Jesus: He who is without sin may cast the first stone
*guy with no legs throws rock*
Jesus: Seriously?
“You said ‘without shins,’ right?”

@sixfootcandy

CW: It’s 11:11 make a wish.

Me: I wish I could throw a clock at your face.

@EndhooS

“What’s for dinner?”
Updog & chips.
“Does updog have gluten in it?”
No..wait..you’re supposed to say…
“You know I can’t have gluten Karen”

@OhNoSheTwitnt

I wish airlines would stop calling it your “final destination” have they not seen those movies?

@david8hughes

[overhears girl at work crying because her grandad & her dad died this month]
Me: not all men are like that

@Ygrene

Know why I pulled you over?

“No sir”

1987, 7-11 on Main, you paid for Coke but filled your cup with Slurpee. We gotcha.
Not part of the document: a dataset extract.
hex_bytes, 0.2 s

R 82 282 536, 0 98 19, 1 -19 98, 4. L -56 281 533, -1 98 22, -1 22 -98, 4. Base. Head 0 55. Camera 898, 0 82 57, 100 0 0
We finally gotcha

@funflaps

ME: You could cut the tension with a knife

CABLE CAR OPERATOR: Please don’t

@krishna_van

“Look on the bright side – at least there’s more for us to drink with him gone” is, apparently, not something one should say at a wake.

@sixfootcandy

Librarian: Shhh!
Me: Shh!
Librarian: Shh!
Me: Shh!
Librarian: *glares at me*
Me: Look lady, I can do this all day.